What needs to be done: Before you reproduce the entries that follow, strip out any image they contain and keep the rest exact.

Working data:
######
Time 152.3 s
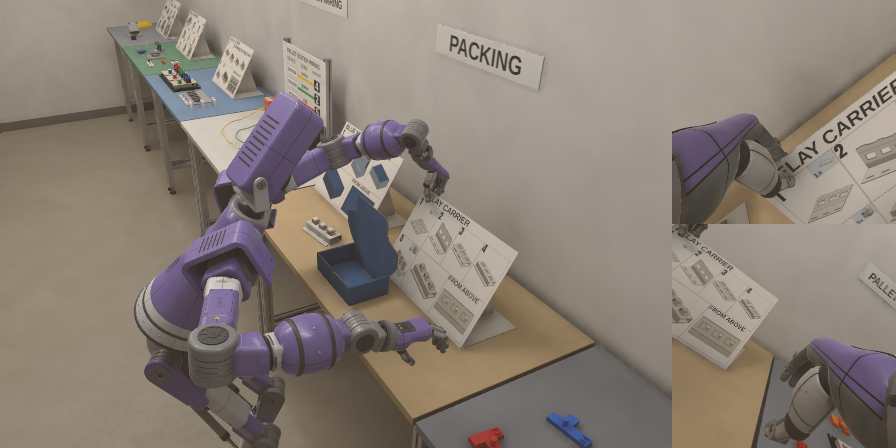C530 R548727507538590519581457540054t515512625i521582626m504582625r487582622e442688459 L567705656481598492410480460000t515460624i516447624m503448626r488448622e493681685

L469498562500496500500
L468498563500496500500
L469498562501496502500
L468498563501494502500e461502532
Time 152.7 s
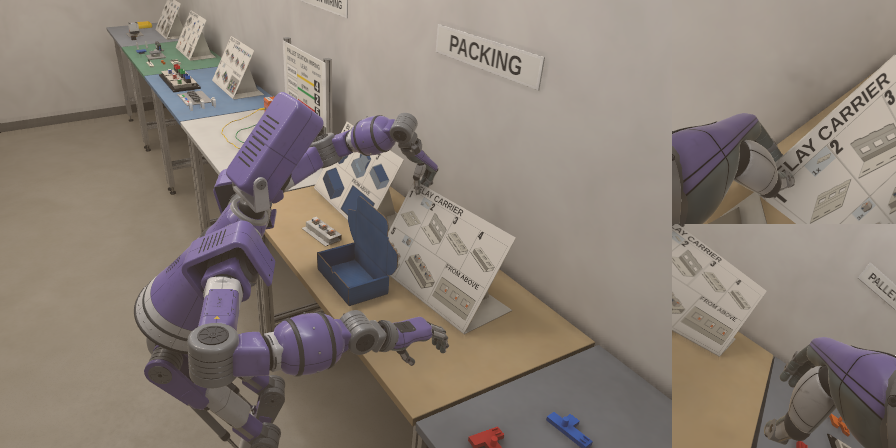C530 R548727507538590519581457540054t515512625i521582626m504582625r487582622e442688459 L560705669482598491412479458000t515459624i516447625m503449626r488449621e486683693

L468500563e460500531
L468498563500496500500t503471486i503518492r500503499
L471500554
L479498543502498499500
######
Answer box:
Time 152.3 s
C530 R548727507538590519581457540054t515512625i521582626m504582625r487582622e442688459 L567705656481598492410480460000t515460624i516447624m503448626r488448622e493681685

L469498562500496500500
L468498563500496500500
L469498562501496502500
L468498563501494502500e461502532
Time 152.7 s
C530 R548727507538590519581457540054t515512625i521582626m504582625r487582622e442688459 L560705669482598491412479458000t515459624i516447625m503449626r488449621e486683693

L468500563e460500531
L468498563500496500500t503471486i503518492r500503499
L471500554
L479498543502498499500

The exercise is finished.